I nuovi equilibri instabili del terrore

Immutata nel 2013, secondo l’istituto Sipri, la cifra di 1750 miliardi di dollari destinati a eserciti e armi. Crescono Cina, Russia e Arabia Saudita, ma restano predominanti gli Stati Uniti. Per rispondere a questa logica, che prepara nuove guerre, movimenti e reti italiane per la pace si danno appuntamento il 25 aprile all’Arena di Verona
Guerra Desert storm

Come ogni anno il Sipri, autorevole Istituto svedese di ricerca sulla pace, rende pubblici i dati mondiali sulle spese militari mondiali. Il dato è molto importante se lo si valuta nella prospettiva dell’equilibrio instabile dell’economia mondiale. Le scelte di politica internazionale e i conseguenti conflitti planetari attirano una massa enorme di denaro che viene sottratta ad altre migliori finalità come la lotta alla povertà. La prima grande recessione del secondo dopoguerra è avvenuta, infatti, con le operazioni statunitensi in Vietnam, così come la crisi da cui non riusciamo ad uscire ha un evidente legame con la serie di conflitti scatenati fin dal 1991 in Iraq con l’operazione “Desert storm”.   

Secondo il Sipri,come riporta Rete Disarmo, il dato generale delle spese militari nel 2013 resta attestato su 1.747 miliardi di dollari, anche se cambia la distribuzione della percentuale tra i diversi Paesi, con una flessione di quelli occidentali e l’aumento, invece, di Cina (+7,4 per cento), Russia (+4,7 per cento) e Arabia Saudita (+14 per cento). Anche le nazioni africane nel loro complesso fanno registrare un aumento significativo dell’8,3 per cento. Come interpretare questi numeri?

Ovviamente, come fa notare Giorgio Beretta, analista di Opal (Osservatorio permanente sulle armi leggere
e politiche di sicurezza e difesa), gli Stati Uniti restano sempre il Paese che «più spende in armamenti (640 miliardi di dollari pari al 37 per cento del totale mondiale)», mentre l’insieme delle nazioni dell’Unione europea «sono al secondo posto per spese militari (279 miliardi di dollari pari al 16 per cento del totale mondiale) superando di gran lunga la Cina (stima di 188 miliardi) e la Russia (stima di 88 miliardi)». Se si entra nel dettaglio, l’Europa, secondo Beretta, spende ancora molto «per il personale di 28 forze armate, mentre i sistemi militari mostrano sovrapposizioni e necessitano di una chiara razionalizzazione». Il processo di riorganizzazione in questo campo è, infatti, una delle questioni aperte nel vecchio continente che potrebbe liberare risorse da destinare, a seconda delle varie politiche, per nuovi sistemi di arma o per combattere altre battaglie come quella contro la  disoccupazione.

Come ha fatto notare papa Francesco nel messaggio del primo gennaio 2014 sulla “fraternità via della pace”, «finché ci sarà una così grande quantità di armamenti in circolazione come quella attuale, si potranno sempre trovare nuovi pretesti per avviare le ostilità.

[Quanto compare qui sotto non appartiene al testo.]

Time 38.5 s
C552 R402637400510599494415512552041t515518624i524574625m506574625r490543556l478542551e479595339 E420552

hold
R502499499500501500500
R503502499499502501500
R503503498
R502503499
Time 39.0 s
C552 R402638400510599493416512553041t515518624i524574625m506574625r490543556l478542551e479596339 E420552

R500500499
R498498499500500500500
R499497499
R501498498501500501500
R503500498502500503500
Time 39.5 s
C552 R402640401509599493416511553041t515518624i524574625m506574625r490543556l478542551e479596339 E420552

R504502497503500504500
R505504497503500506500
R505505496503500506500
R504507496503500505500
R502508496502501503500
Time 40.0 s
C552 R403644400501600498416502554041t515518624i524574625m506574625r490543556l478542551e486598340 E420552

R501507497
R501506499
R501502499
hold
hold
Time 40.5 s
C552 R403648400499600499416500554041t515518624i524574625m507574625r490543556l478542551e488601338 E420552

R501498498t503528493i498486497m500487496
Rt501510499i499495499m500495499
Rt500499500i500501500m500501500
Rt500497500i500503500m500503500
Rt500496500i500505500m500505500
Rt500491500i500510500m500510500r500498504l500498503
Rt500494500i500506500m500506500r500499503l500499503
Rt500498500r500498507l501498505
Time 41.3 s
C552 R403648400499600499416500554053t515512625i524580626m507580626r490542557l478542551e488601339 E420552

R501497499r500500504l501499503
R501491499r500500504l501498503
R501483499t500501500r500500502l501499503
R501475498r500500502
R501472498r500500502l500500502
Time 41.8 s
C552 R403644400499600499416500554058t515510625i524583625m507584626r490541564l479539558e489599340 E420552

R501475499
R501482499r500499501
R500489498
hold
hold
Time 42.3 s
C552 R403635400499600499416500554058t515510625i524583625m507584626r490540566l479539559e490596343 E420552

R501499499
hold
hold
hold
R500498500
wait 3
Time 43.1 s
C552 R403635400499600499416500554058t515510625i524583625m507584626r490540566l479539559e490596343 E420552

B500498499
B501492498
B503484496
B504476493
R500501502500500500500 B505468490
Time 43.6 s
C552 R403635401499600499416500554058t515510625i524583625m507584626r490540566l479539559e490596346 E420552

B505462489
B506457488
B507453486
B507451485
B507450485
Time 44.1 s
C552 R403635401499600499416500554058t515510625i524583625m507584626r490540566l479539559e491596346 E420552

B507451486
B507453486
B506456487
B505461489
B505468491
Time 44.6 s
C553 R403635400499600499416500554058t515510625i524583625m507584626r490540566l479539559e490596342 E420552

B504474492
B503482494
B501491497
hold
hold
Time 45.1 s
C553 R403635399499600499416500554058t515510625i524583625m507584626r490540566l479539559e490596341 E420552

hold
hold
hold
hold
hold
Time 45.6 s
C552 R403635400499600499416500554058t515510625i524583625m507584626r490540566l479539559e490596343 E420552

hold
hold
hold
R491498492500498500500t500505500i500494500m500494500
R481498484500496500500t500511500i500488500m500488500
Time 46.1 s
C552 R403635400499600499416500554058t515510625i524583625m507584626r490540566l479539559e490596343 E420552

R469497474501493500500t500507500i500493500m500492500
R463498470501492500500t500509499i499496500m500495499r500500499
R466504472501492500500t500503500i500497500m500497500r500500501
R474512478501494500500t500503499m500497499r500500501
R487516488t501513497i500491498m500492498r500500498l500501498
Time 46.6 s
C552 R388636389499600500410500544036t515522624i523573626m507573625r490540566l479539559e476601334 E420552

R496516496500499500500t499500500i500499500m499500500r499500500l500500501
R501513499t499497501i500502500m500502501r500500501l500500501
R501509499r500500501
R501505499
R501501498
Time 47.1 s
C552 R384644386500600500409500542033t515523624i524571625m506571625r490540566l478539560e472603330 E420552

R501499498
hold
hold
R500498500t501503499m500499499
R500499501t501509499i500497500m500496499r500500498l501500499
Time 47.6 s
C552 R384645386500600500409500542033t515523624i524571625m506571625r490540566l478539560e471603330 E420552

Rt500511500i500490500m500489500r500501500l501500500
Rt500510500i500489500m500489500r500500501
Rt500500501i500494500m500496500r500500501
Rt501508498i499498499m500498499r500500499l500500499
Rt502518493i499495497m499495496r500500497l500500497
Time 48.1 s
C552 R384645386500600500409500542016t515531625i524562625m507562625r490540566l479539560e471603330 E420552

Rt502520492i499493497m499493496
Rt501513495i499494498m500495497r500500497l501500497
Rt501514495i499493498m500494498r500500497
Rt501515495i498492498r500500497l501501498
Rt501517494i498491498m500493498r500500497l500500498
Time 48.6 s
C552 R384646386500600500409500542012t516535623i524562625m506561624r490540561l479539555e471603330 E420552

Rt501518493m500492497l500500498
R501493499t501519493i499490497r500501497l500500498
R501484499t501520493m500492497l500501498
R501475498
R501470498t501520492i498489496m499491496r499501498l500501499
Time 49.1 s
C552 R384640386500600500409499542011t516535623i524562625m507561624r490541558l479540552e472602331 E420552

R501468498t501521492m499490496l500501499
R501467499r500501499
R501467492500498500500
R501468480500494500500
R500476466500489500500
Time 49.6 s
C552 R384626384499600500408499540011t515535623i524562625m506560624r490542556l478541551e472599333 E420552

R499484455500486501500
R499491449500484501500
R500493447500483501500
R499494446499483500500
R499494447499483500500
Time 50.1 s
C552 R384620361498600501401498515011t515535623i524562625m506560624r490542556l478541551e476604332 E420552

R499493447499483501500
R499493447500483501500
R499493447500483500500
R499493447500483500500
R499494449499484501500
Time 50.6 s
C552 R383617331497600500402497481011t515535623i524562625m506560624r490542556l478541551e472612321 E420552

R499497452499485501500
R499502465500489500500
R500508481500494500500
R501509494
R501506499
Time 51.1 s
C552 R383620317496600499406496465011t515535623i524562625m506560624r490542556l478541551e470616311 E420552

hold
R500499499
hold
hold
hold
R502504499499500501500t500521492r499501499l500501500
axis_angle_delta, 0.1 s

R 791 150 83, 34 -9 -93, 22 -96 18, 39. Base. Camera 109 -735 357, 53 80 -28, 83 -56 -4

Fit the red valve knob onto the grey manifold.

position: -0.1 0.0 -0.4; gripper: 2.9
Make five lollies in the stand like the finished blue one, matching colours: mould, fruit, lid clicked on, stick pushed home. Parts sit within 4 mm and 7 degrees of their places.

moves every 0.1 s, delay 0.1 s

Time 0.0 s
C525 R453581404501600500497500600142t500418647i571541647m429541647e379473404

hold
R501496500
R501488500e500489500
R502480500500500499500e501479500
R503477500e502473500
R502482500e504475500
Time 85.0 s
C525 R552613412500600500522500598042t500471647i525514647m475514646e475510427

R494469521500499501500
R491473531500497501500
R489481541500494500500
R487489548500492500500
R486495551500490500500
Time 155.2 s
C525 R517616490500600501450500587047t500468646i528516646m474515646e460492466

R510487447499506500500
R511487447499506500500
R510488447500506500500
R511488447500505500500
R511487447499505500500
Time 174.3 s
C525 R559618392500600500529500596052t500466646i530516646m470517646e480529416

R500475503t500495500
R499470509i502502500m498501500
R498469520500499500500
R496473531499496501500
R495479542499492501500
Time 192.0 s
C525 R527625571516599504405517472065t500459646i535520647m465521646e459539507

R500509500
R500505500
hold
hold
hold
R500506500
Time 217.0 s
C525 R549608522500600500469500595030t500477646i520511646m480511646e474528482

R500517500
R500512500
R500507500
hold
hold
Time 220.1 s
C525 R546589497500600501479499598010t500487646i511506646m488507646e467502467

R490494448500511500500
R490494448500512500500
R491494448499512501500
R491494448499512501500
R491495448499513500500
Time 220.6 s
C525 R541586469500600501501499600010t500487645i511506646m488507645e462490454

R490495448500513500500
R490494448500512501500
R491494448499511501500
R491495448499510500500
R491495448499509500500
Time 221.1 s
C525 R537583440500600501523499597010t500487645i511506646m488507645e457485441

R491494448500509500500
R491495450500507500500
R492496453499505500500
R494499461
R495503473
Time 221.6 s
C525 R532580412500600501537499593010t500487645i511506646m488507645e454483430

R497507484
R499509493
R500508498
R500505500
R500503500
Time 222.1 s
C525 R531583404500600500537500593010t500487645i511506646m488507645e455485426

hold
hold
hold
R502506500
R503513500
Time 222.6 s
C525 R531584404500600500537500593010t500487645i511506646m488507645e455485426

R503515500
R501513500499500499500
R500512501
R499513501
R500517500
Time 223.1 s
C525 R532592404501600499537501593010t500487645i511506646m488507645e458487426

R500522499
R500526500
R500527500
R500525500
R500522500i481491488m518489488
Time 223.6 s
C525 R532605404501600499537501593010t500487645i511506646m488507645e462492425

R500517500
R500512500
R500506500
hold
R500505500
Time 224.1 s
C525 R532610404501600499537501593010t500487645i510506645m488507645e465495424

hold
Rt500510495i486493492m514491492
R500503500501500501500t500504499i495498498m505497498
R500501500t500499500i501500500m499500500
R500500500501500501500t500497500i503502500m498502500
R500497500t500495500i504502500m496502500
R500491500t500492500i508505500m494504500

Per questo faccio mio l’appello dei miei predecessori in favore della non proliferazione delle armi e del disarmo da parte di tutti, a cominciare dal disarmo nucleare e chimico».

Come sa bene chi conosce la storia, ogni evento traumatico che ha condotto alle guerre ha avuto un’origine banale, ma tale da costituire la “scintilla” pronta ad infiammare gli arsenali già pronti all’uso. Ed episodi come quello riportato, a proposito della vicenda ucraina, dalle agenzie di stampa sull’aereo da caccia russo che sabato 12 aprile ha volato per 90 minuti a bassa quota sopra la Donald Cook, nave da guerra degli Usa sul Mar Nero, non sono affatto da trascurare.

Le realtà sociali a favore della pace, che hanno mantenuto questa consapevolezza da molti rimossa, devono ancora uscire dallo smarrimento successivo alle grandi manifestazioni del 2003, praticamente ignorate dalle vecchie e nuove cancellerie che credono di avere il destino del mondo nelle loro mani. Il prossimo 25 aprile, giorno della Liberazione, numerose organizzazioni della società civile italiana si sono dati appuntamento all’Arena di Verona per rilanciare temi e campagne sul controllo degli armamenti. Forse è venuto di nuovo il tempo, nel pieno di un periodo dove si sperimentano nuove povertà e vulnerabilità, per rimettere in discussione l’apparente logicità di politiche autodistruttive.